La distribution est dominée par Marie-Adeline Henry, immense tragédienne, aux graves profonds, à l’expression intense. Elle impose une Armide d’exception : La puissance et l’agilité, l’aisance naturelle avec laquelle ce rôle extraordinairement exigeant est incarné forcent l’admiration et l’émotion. D’emblée, le côté surnaturel, fantastique, violent est assumé avec maestria, tout comme sa fraîcheur émouvante et la sincérité de son jeu. Furie ou amoureuse, le rôle aurait pu être écrit pour elle. Armide a-t-elle jamais été plus vraie, plus belle, plus émouvante ? Chacune de ses interventions est un régal, Esprit de haine et de rage (avec Hidraot, acte II sc 2), un sommet parmi d’autres. Marie-Claude Chappuis, voix sonore, bien projetée, sait se montrer aussi claironnante que confidente, même si certains aigus sont parfois colorés de façon ingrate. Judith van Wanroij sert remarquablement son texte et son chant, clair, expressif, avec des consonnes que l’on souhaiterait entendre plus souvent. Hasnaa Bennani, la nymphe des eaux au timbre chaleureux, accompagne heureusement le sommeil de Renaud.
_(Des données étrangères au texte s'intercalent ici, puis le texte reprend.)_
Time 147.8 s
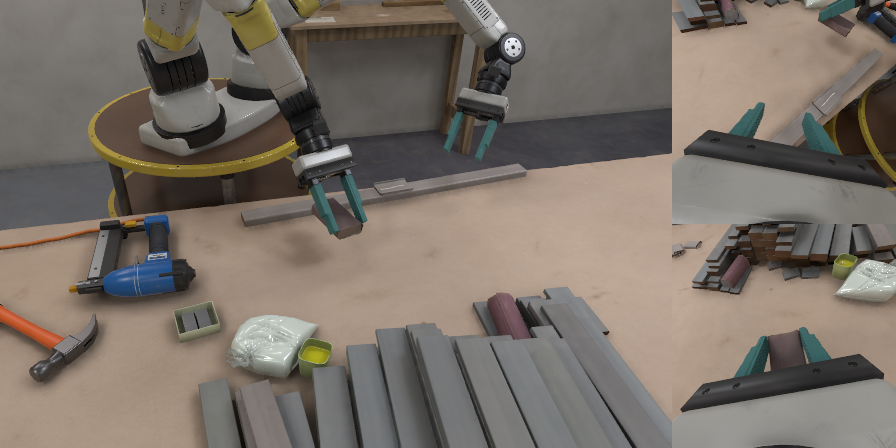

Hidraot, le père d’Armide, est confié à Andrew Schroeder, qui illustre avec distinction la grandeur du personnage et son amour filial. Sombre comme il convient, puissant toujours, Marc Mauillon est l’incarnation idéale de la Haine, et d’Aronte. Si Patrick Kabongo semble en petite forme, Julian Prégardien nous offre un splendide Renaud, dont chacune des inverventions est exemplaire. L’Ubalde de Julien Véronèse, simple et puissant, comme le Chevalier danois et l’amant fortuné de Fernando Guimarães complètent heureusement cette distribution très équilibrée et familière de l’ouvrage.
Fidèle à Beaune depuis plus de 20 ans, Christophe Rousset impose, dès l’ouverture, naturelle, allante, bien articulée, le rebond permanent qui donne vie à cette musique. La fluidité des enchaînements confère au discours une unité rare. Naturellement plus discrète, Monica Pustilnik au théorbe et à la guitar gouverne efficacement un continuo splendide. Les Talens lyriques nous ravissent, à leur ordinaire écrirait-on spontanément, tant on ne les connaît que fréquentant l’excellence, La passacaille, puissante, mais sans jamais la moindre lourdeur, a-elle été plus belle que dans son écrin naturel de ce soir ? La fin, tragique, concise, est une apothéose admirable.
Pas loin de trois bonnes (excellentes !) heures… même sans réalisation scénique, il faut consulter sa montre pour prendre conscience que le temps s’est écoulé, riche à profusion. Armide nous bouleverse, plus que jamais.